By: Jamie Ensor
You know when your phone is on 2 per cent charge yet you expect it to run perfectly? Tapping the screen over and over again. Snapchat, Instagram, Facebook, Twitter all going full-bore. Applications becoming slow and glitchy; the device is about the crash.
Walking into University on Monday mornings, I feel a lot like that phone.
Everyone has that same sort of vibe. Tired, unamused and dreading the coming hours of bland slideshows and awkward group activities. Pull out the brand-new iPhone you spent your $1000 ‘course-related costs’ on and take a snapshot; the contrast between my face and the gleaming expectations of my tutors would be vivid.
Lucky for me, Mondays happen to be my early start with an enthralling dose of Journalism: Law and Ethics. I’m not sure whose idea it was to put the class that is meant to keep us out of court at such an early hour – I’m not impressed. It is a rare day when most of the class turns up. A rarer one when everyone is awake.
But the origin of such withdrawal is rarely alcoholic. The Monday morning deflation seldom comes from a glamourous weekend out partying, flippantly ignoring responsibilities to lounge around taking selfies with a puppy filter.
Journalism is a competitive field. Social media’s serving of news means there are fewer jobs out there and having a degree only gets you halfway. Finding industry experience is vital, but that leaves little time for the books in the weekend.
Giving up study, and any resemblance of a social life, for these opportunities isn’t a complaint. It is just a reality most students deal with, but boy it makes Mondays a drag.
To gain the most worthwhile experience from any lecture, several crafty manoeuvres must be perfected. Like in some heist film, a keen level of precision is required for what is arguably the most important decision a student can make. Choosing where to sit.
Let me set the stage, an appropriate metaphor considering how dramatic students are accused of being as they strut around with their soy decaf pumpkin spice macchiato.

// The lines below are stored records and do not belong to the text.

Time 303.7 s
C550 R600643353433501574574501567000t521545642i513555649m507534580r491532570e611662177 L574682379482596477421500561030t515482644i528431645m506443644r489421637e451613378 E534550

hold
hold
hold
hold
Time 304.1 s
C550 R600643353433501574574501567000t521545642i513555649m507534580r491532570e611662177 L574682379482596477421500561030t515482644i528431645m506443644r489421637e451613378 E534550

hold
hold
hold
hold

I arrive early. Optimistic about my chances, I stealthily enter the classroom to survey my options. The cliques are obvious. From the popular girls, to the ones tutors get overly excited about for turning up, to those dressed like they live in the ’80s without understanding what the ’80s represent.
But such judgements must be pushed aside. What I am really concerned with is sussing somewhere that provides an adequate line of sight to the tutor while also obscuring my laptop screen from their view.
Securing that holy seat requires great practise. Mistakes will be made. But the opportunity to compliment Marxist theory with some quality Facebook memes can be extremely rewarding.
Jokes aside, to make the weekends of part-time work worth it, I take the lectures extremely seriously. Engaging with the practical skills necessary to being an ethical journalist with a rigid sense of social responsibility is essential and at the core of our learning.
Just like the time we spent an hour learning how to use Facebook’s search bar to track down sources for our stories. As if a bunch of 20 year-olds in 2018 don’t know how to stalk people on social media.
Hump-day: fatigue, friends having yet another meltdown about deadlines, bus doesn’t turn up. Nothing new here.
By Thursday assignments are mounting up.
For a student-journalist in their final year at University, AUT doesn’t disappoint, boasting a purpose-built newsroom, radio booths and television studio. Feedback from our tutors place us in a prime position to use these facilities to report on an array of fascinating events.
My core project this year has been to create a portfolio of news stories. While I initially tried to begin each story earlier than needed, I quickly came to find it is never early enough, especially to contact sources. There are many typical responses from sources that journalists talk about, but some really can’t be understood until you’ve walked a mile in their shoes.
So-called communication strategists love to reply to emails and phone calls saying they will get back to you. Of course, they never do. The public relations version of leaving someone on ‘seen’ may seem like an effective strategy, but after years of classes with repetitive ice-breaker activities that force you into conversations with complete strangers, believe me, we really want to pass our papers. We will keep ringing back.
Some sources also won’t answer questions because apparently I had some obligation to send them a list earlier. During a long interview it gets to the point where even asking the spelling of their name is robotically responded to with “No, I wasn’t provided with that question beforehand”. And you end up spelling Johynn Smythe as John Smith.
TGIF – not really.
With the merry thought of having a week until my assignment is due, I jump online and see a notification from my class Facebook group. Never a good sign.
Confusion. Mayhem. Chaos. Imagine a cafe, filled with millennials, that has just run out of avocados. Pandemonium has erupted.
Apparently, the essay was due today. I search through the assignment brief. It’s wrong says one student. Another says they were told by the tutor weeks ago. No one else was. Typical.
Simply, Fridays: Put on a brave face, grab a glass of wine (or a bottle), and get ready to welcome in the new working week(end).